Figure 7a: TGA-DTG thermogram of chitosan (control and T1).

Figure 7b: TGA-DTG thermogram of chitosan (T2).

The TGA-DTG thermogram of control and treated SA (SA T1 and SA T2) are shown in Figure 8a and 8b. The control SA showed one step thermal degradation. The degradation commenced at around 209°C and terminated at around 290°C. During this step the control SA lost 39.11% of its weight. DTG thermogram of control SA showed T_max at 240.19°C. The TGA thermogram of SA T1 showed one step thermal degradation. The degradation started at around 192°C and stopped at around 262°C. The SA T1 lost 33.57% of its weight. Based on DTG thermogram of SA T1 the T_max was observed at 231°C. The thermal degradation of SA (T2) started at around 196°C and it stopped at around 220°C (Figure 8b). The SA T2 lost 32.77% of its weight during this process. The T_max value was decreased in SA T1 as compared to control which correlates with decrease in thermal stability of treated SA with respect to control. This indicated that biofield treatment did not increase the thermal stability of treated SA as compared to control.

Figure 8a: TGA-DTG thermogram of sodium alginate (control and T1).

Figure 8b: TGA-DTG thermogram of sodium alginate (T2).
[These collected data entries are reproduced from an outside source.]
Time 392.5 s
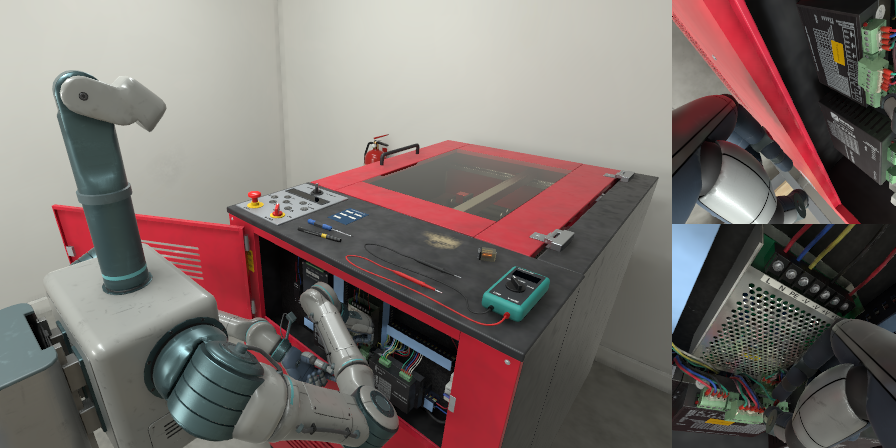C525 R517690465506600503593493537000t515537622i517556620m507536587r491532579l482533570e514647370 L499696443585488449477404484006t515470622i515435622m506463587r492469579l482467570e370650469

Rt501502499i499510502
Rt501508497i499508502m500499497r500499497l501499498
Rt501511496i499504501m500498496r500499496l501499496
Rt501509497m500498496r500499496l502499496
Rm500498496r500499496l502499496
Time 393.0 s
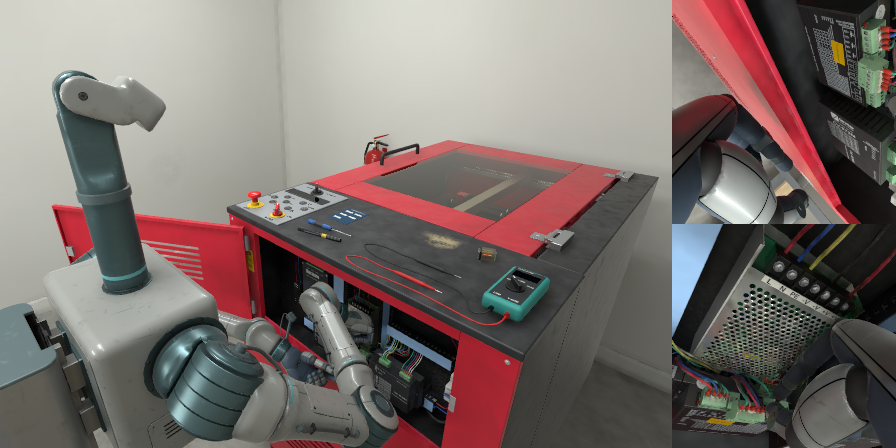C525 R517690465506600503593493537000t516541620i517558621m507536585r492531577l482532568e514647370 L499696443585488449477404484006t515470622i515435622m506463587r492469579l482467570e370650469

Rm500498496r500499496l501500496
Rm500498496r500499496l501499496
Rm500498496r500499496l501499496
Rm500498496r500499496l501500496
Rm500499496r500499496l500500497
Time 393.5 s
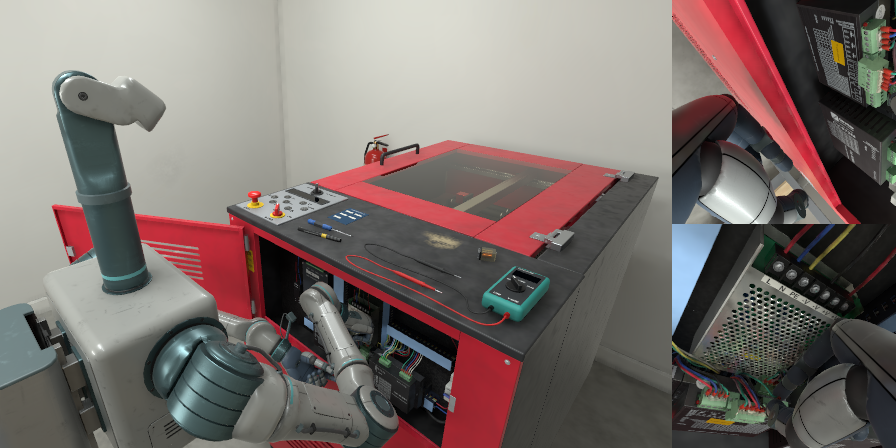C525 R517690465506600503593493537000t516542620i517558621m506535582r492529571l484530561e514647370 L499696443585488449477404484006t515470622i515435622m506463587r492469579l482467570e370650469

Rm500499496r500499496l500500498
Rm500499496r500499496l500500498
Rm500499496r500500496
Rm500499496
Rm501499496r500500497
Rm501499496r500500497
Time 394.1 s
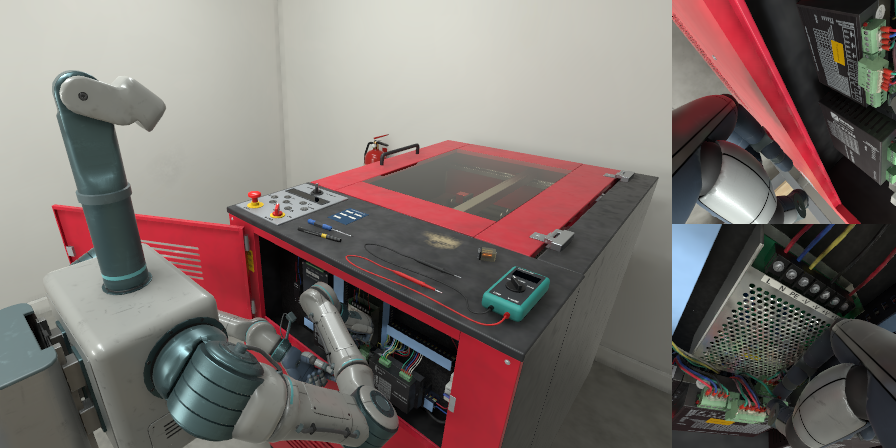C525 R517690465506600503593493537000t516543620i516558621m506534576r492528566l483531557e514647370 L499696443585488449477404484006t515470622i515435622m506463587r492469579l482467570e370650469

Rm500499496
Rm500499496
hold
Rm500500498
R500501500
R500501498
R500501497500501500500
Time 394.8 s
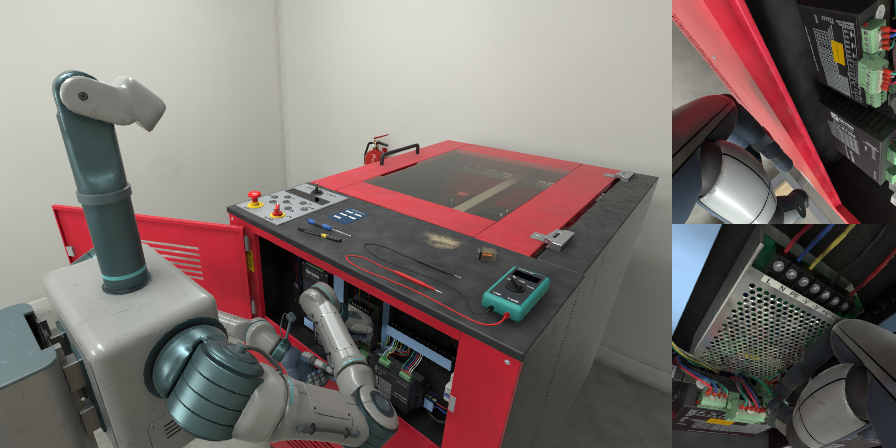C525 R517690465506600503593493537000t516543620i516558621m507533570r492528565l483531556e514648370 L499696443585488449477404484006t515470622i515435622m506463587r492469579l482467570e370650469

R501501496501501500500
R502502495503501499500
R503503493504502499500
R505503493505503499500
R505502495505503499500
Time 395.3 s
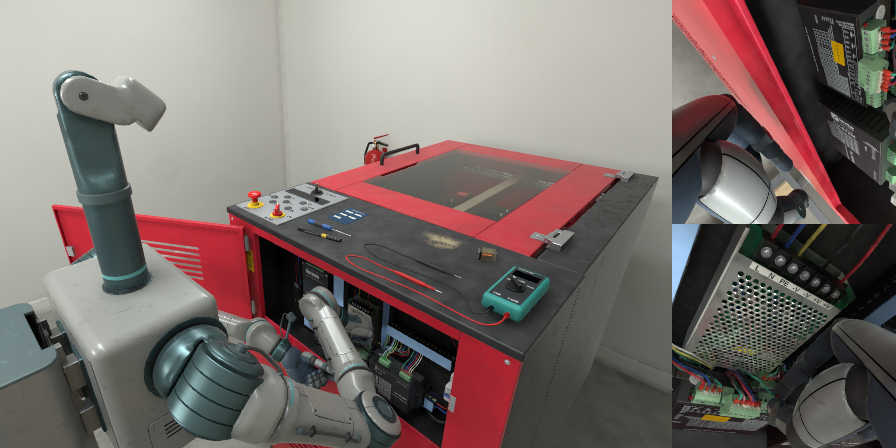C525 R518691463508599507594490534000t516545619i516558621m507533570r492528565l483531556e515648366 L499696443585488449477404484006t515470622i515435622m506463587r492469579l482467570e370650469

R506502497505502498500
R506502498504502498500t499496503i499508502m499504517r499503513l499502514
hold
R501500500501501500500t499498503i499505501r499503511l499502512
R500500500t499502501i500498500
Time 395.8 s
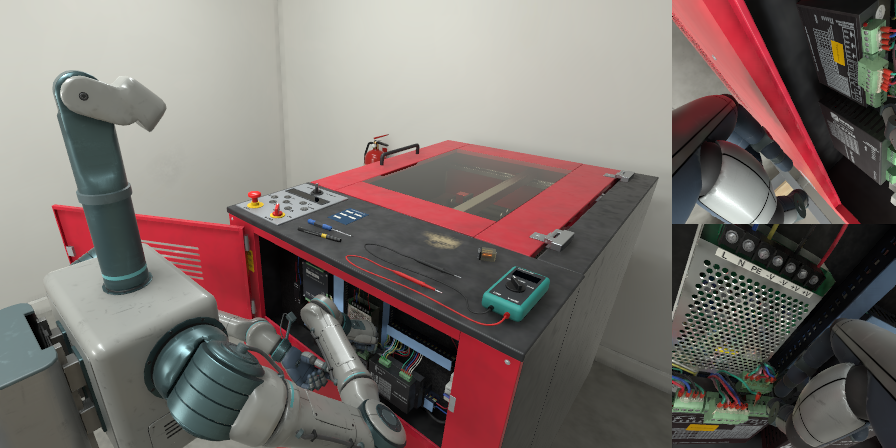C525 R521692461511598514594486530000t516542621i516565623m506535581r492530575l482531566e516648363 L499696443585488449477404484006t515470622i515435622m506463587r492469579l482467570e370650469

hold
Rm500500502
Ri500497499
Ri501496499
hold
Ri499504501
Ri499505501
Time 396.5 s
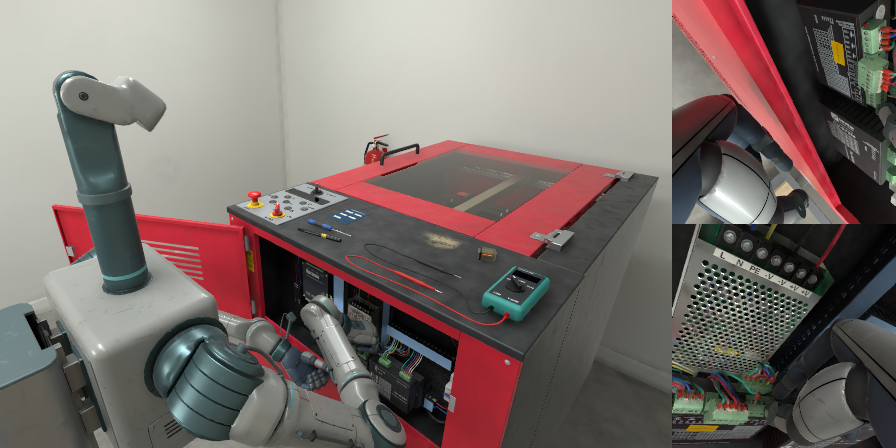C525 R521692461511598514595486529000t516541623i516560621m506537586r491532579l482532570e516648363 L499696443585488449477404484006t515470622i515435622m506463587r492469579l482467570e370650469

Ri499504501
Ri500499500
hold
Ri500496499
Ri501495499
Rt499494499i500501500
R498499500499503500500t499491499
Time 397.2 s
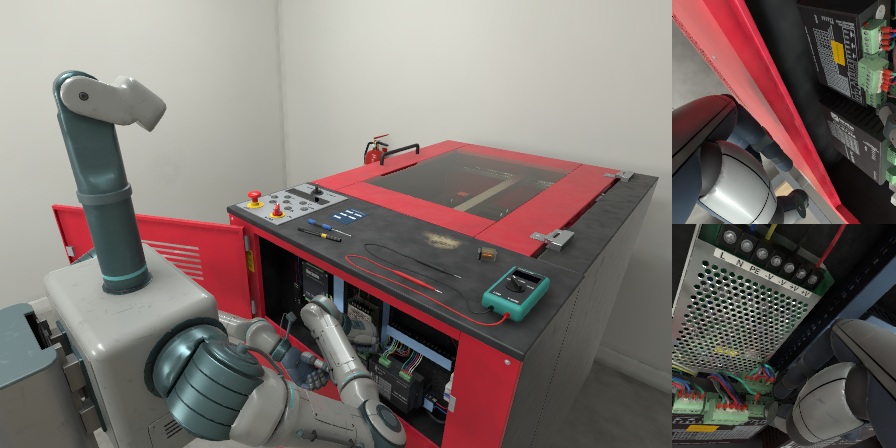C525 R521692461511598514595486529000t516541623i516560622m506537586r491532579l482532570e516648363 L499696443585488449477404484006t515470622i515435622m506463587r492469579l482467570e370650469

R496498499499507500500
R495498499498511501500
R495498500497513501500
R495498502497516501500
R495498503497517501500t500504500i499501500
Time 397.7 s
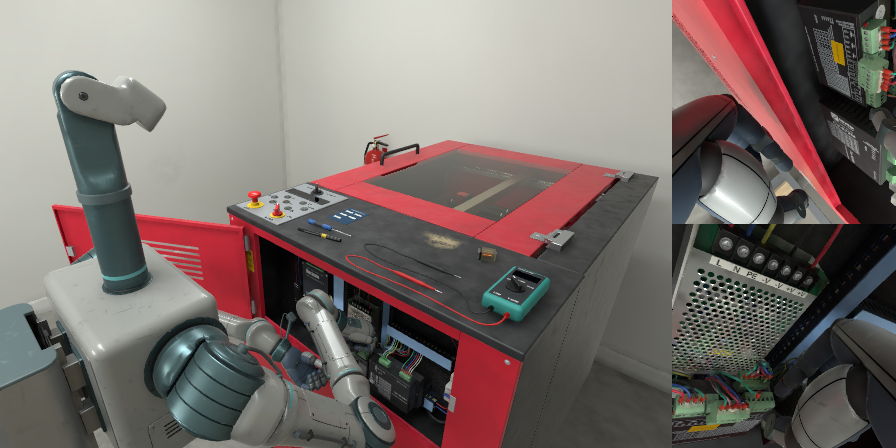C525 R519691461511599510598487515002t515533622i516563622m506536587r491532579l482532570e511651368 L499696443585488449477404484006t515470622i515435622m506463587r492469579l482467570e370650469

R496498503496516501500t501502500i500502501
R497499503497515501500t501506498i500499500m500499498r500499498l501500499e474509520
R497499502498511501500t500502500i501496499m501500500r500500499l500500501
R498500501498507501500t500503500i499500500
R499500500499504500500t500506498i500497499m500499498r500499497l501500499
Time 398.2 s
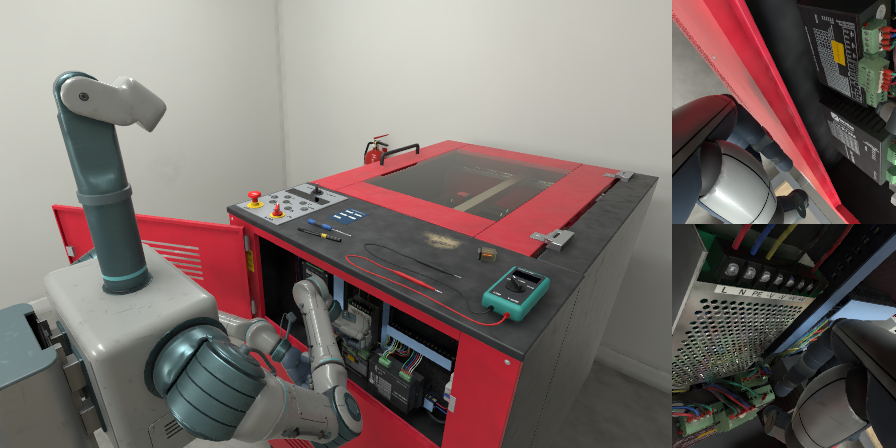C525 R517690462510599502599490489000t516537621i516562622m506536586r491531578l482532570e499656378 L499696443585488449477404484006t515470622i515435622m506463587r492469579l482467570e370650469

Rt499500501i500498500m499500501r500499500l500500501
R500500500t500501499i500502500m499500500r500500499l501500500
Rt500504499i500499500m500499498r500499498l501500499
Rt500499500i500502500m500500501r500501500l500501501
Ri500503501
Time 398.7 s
This research work showed the impact of biofield treatment on physicochemical and thermal properties of CS and SA. FT-IR study showed increase in wavenumber of –CH stretching vibrations which may be associated with increase in bond strength and force constant. CHNSO analysis showed significant increase in percentage hydrogen and oxygen of treated CS and SA. XRD data revealed the crystalline nature of CS (control and treated) and a significant increase in percentage crystallite size (69.59%) was observed after biofield treatment. However, the treated SA showed decrease in crystallite size by 41.04% as compared to control. The particle size analysis of treated SA showed substantial reduction in particle size with respect to control. DSC study showed increase in exothermic temperature in treated CS which may be related to strong hydrogen bonding in the sample. Similarly increase in exothermic temperature was absorbed in treated SA with respect to control. A significant increase in ΔH was observed in SA T1 by 281.82 % and SA T2 by 108.27% with respect to control sample. Moreover, significant change in % enthalpy was evidenced in treated CS with respect to control. TGA results showed reduction in thermal stability of treated polymers (CS and SA) with respect to control. Overall, the results showed that biofield has caused significant impact on physical, chemical and thermal properties of the CS and SA. Hence, it is assumed that biofield treated CS and SA could be used as a matrix for controlled drug delivery systems.

We thank Dr. Cheng Dong of NLSC, Institute of Physics, and Chinese academy of Sciences for permitting us to use Powder X software for analysing XRD results. The authors would like to thank Trivedi Science, Trivedi Master Wellness and Trivedi Testimonials for their support during the work.